LoqiRoam · 旅日記
音の余白をたどる寄り道
比婆山の森から熊野神社、庄原の駅と資料館、町歩きを経て、国兼池の水辺へ向かった。
比婆山を出たとき、行き先はまだ決めきっていなかった。ただ、ブナの枝を渡る風と、落ち葉を踏む音だけは確かだった。熊野神社へ足を延ばすと、老杉と社殿の静けさに、かつてここで響いた祭礼の声を想像した。山を下り、備後庄原駅で列車の発車音を聞くと、景色だけでなく音の密度も変わったことに気づく。庄原市歴史民俗資料館では、古代から近世までの資料と民俗資料を眺め、道具の形から昔の暮らしの手触りを拾った。その後は町を歩き、車の音や店先の気配へ戻る。最後に国兼池の湖畔へ出ると、音はふたたび遠くなった。出発地と同じ静けさではない。いくつもの生活音を通り抜けたあとに残る、広くてやさしい余白だった。
この旅の足跡
- 比婆山のブナ純林に囲まれた道では、風が枝を渡り、足元の落ち葉まで小さく返事をした。古い伝説の場所なのに、いちばん強く残ったのは音の薄さだった。

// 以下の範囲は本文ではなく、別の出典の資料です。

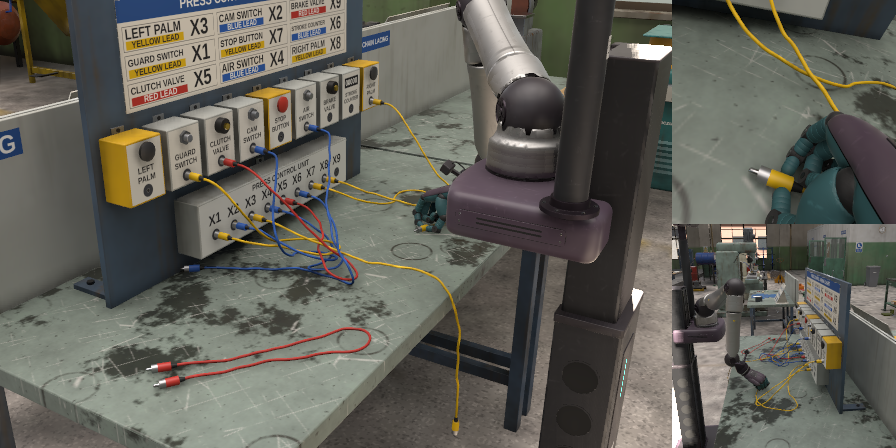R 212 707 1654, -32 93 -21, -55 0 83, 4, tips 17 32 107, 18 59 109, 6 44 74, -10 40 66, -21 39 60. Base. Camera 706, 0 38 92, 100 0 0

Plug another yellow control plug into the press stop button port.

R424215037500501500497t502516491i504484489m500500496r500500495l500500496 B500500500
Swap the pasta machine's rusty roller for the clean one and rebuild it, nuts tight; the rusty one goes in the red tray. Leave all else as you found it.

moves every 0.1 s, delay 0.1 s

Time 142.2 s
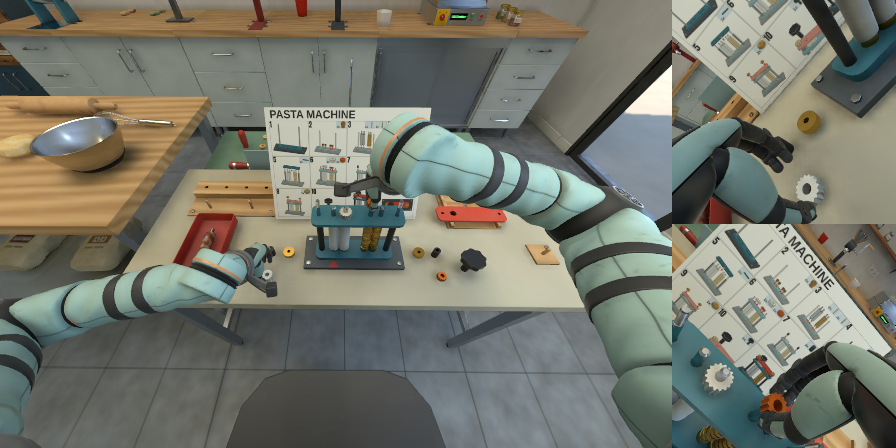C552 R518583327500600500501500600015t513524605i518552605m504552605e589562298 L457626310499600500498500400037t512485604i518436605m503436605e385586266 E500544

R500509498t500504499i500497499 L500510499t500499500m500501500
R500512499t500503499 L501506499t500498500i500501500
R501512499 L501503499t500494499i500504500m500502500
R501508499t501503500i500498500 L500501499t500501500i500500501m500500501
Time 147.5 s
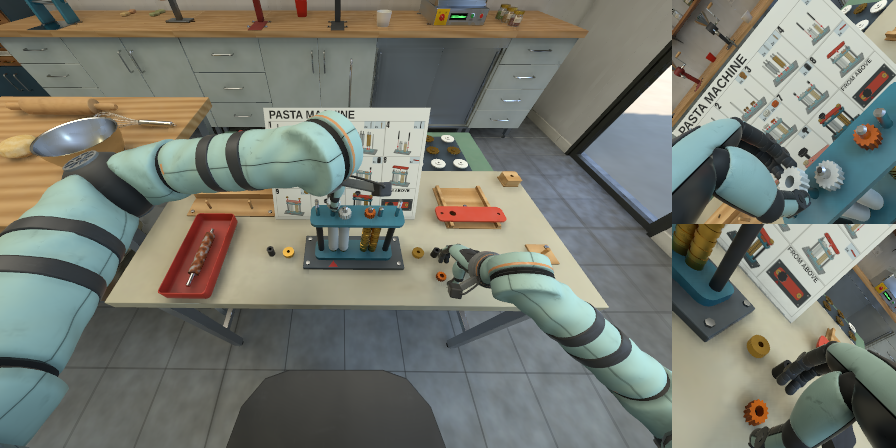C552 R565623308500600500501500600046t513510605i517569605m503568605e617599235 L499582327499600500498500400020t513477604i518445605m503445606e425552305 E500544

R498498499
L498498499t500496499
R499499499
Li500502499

- 熊野神社では、イザナミノミコトを祀る社殿と老杉の存在感が、森の奥行きを変えていた。木立の下に立つと、神楽のような人の声まで想像した。
- 備後庄原駅では、列車を待つ時間そのものが町の呼吸に聞こえた。山から下りてきた耳には、発車音と人の足音が思いのほか明るく響いた。

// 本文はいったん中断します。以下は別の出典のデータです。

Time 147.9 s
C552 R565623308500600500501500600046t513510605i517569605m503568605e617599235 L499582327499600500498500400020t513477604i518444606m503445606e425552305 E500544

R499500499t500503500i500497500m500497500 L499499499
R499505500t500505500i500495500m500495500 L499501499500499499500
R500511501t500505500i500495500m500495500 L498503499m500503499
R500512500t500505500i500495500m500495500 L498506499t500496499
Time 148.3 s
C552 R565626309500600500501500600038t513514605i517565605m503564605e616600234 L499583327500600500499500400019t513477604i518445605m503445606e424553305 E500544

- 庄原市歴史民俗資料館には、古代から近世までの資料と民俗資料が展示されている。展示室の静けさの中で、道具を使った昔の暮らしの音を思い浮かべた。
- 庄原の町を歩くと、資料館で見た道具の記憶に、車の音や店先の気配が重なった。観光地らしさより、暮らしの音が途切れず続くことに惹かれた。
- 国営備北丘陵公園の国兼池は、農業用水源でありながら散策路のある水辺でもある。湖畔では町の音が遠のき、水面の間が旅の最後に残った。